Trade team leaves for Kabul

Published August 26, 2002

ISLAMABAD, Aug 25: A 22-member trade delegation left on Sunday for Kabul on a 4-day visit to finalise a barter trade arrangement with Afghanistan and Dubai and to increase cooperation in banking, reconstruction and economic development.

The delegation led by Export Promotion Bureau Chairman Tariq Ikram comprised businessmen from Karachi, Lahore, Islamabad, Faisalabad and Quetta but was without any sectoral or organizational representation.
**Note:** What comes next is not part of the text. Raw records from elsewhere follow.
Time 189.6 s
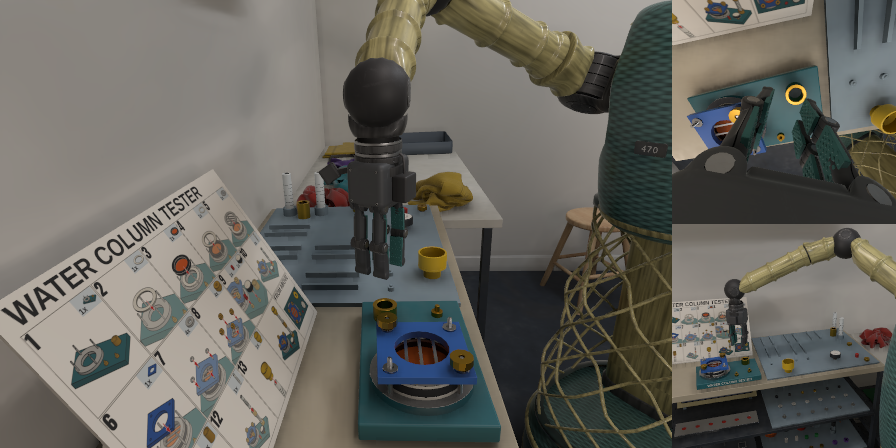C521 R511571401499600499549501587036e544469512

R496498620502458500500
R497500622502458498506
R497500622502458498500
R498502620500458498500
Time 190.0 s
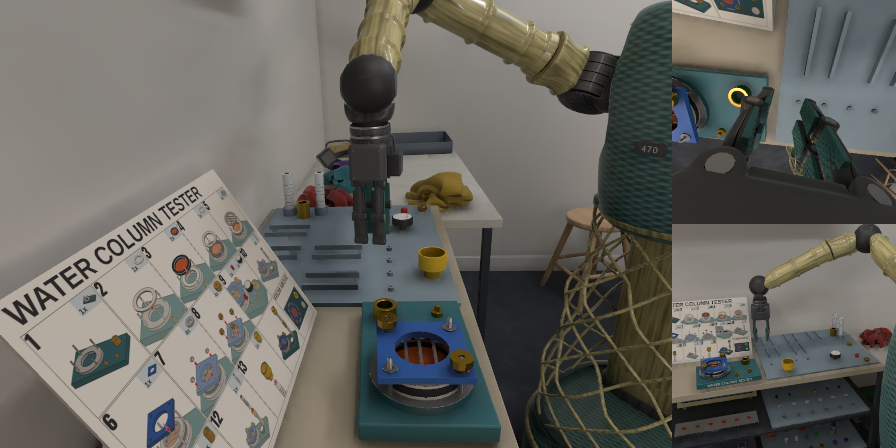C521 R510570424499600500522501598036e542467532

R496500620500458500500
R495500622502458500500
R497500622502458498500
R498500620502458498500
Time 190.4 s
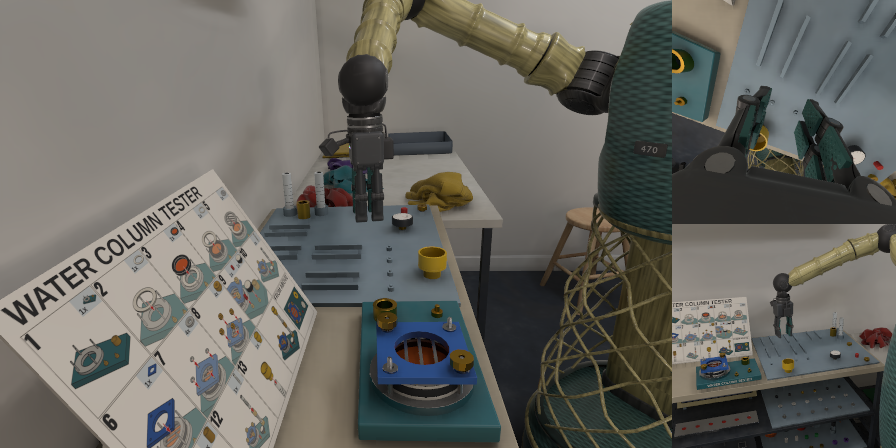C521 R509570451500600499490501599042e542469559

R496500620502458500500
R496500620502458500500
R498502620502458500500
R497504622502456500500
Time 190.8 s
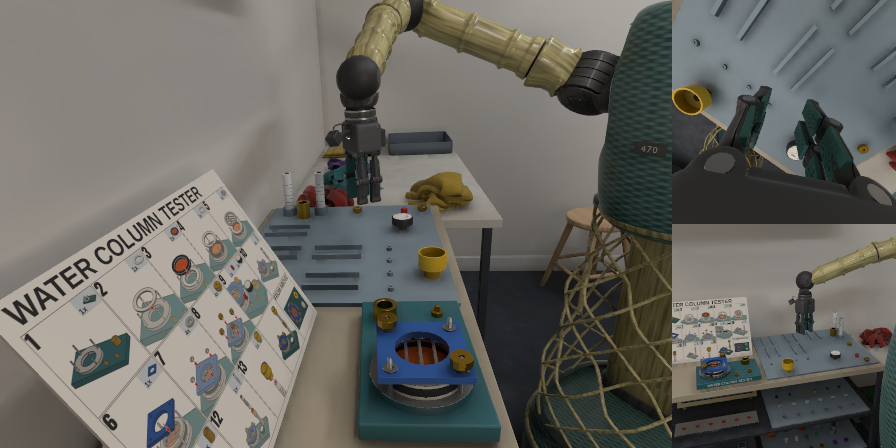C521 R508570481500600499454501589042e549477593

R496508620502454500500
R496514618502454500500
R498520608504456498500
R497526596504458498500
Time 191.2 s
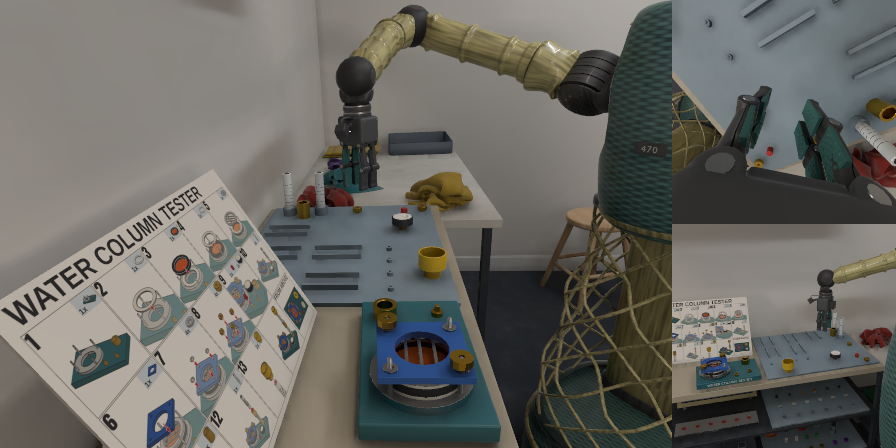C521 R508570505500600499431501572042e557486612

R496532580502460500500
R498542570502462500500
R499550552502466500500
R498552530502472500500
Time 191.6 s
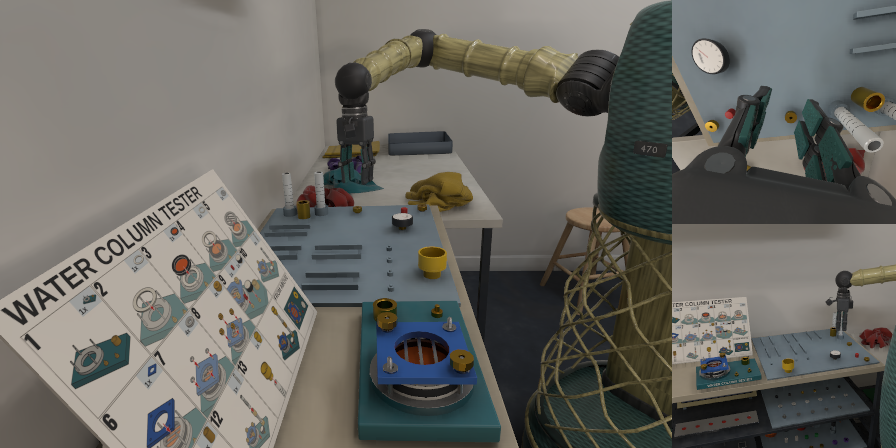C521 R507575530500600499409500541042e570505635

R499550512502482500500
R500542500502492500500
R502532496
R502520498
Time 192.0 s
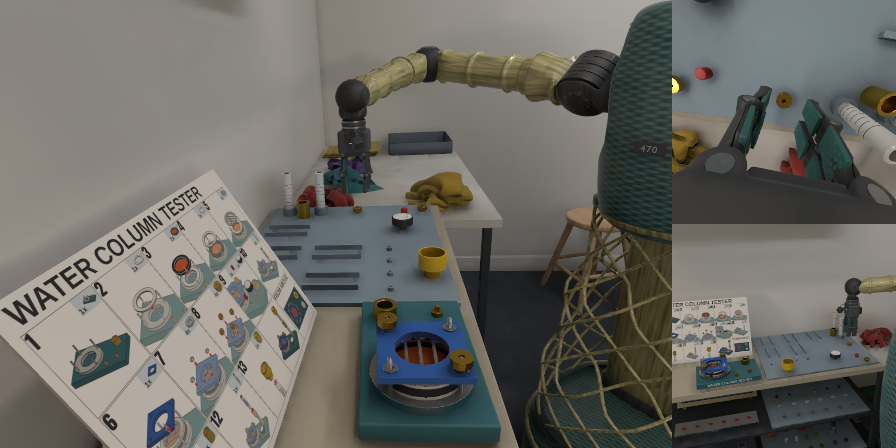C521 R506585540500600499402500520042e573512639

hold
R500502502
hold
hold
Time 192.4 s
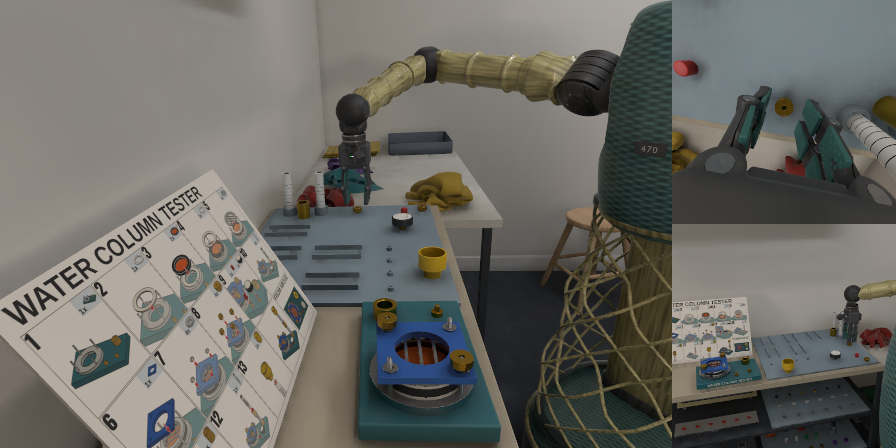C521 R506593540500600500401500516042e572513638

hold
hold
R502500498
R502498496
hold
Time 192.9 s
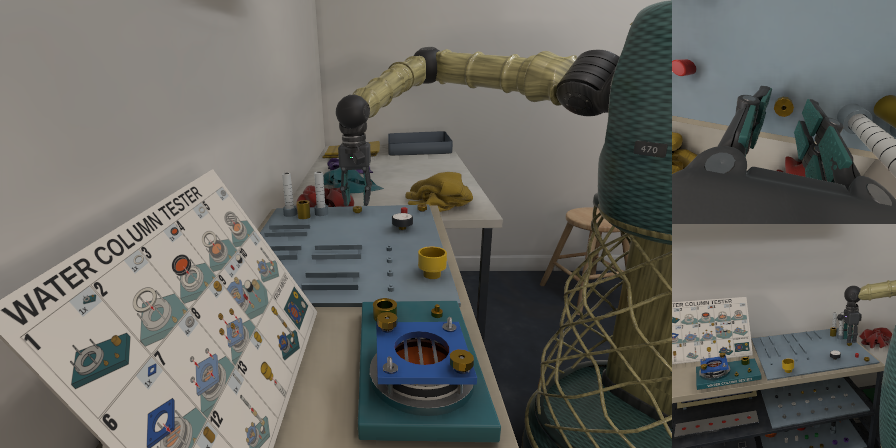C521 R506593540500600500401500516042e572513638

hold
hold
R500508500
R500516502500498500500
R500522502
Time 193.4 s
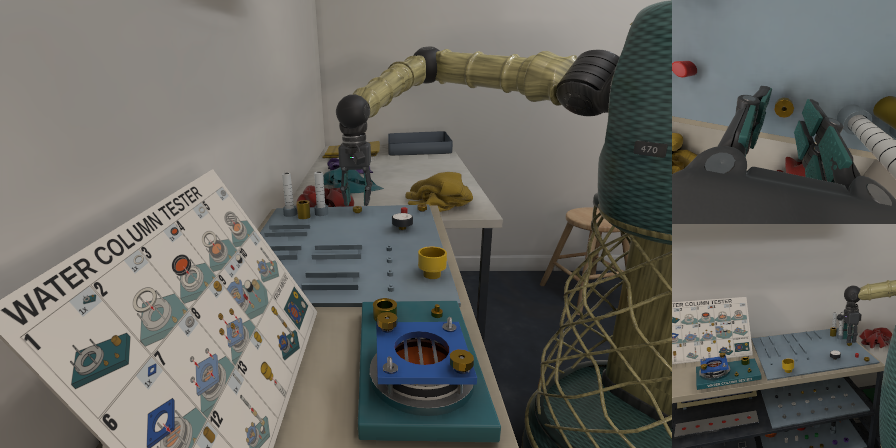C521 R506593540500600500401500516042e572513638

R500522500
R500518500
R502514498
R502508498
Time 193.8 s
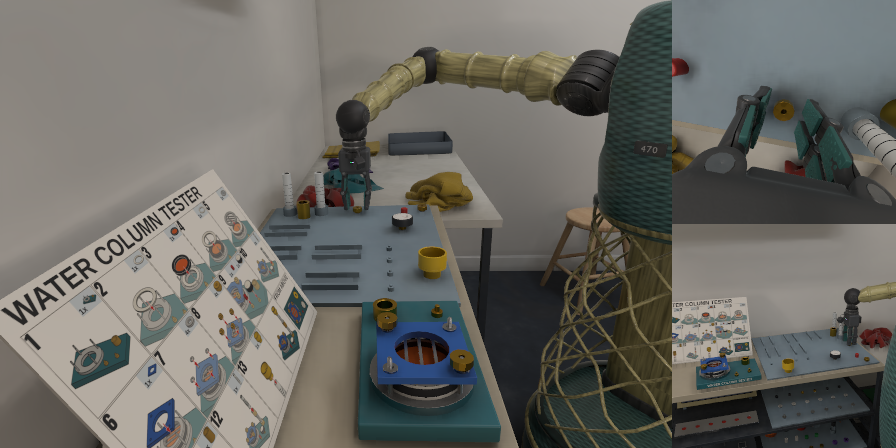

This is the first official visit of a Pakistani trade delegation to Afghanistan since the fall of Taliban administration. The delegation will deliver a letter from President Gen Pervez Musharraf to Chairman Hamid Karzai.

Tariq Ikram, who is a minister of state, told a news conference before the delegation’s departure that neither would Pakistan allow transportation of Indian goods to Kabul through Wagah border nor would it increase trade at the cost of domestic industry. The minister, however, indicated that Islamabad and Kabul would be able to find a solution on Afghan Transit Trade Agreement (ATTA), under which the list of 26 items restricted for transit to Afghanistan could be reduced.

Besides meeting Mr Karzai’s cabinet members, officials and traders, the delegation will hold discussions with international agencies, including World Bank, United Nations Development Programme and World Food Programme, about the utilization of $4 billion foreign funding commitments for Afghan reconstruction.

BUSINESS FORUM: The agreement would be signed by the EPB chief and Afghan minister for trade and commerce Mustafa Kazmi on behalf of their respective governments.

The 10-member Pakistan-Afghanistan business forum would comprise five members each from the private sector of two countries including two presidents and two vice presidents.

Under the draft agreement obtained by Dawn the two sides realised the potential of mutual trade and business between the two countries.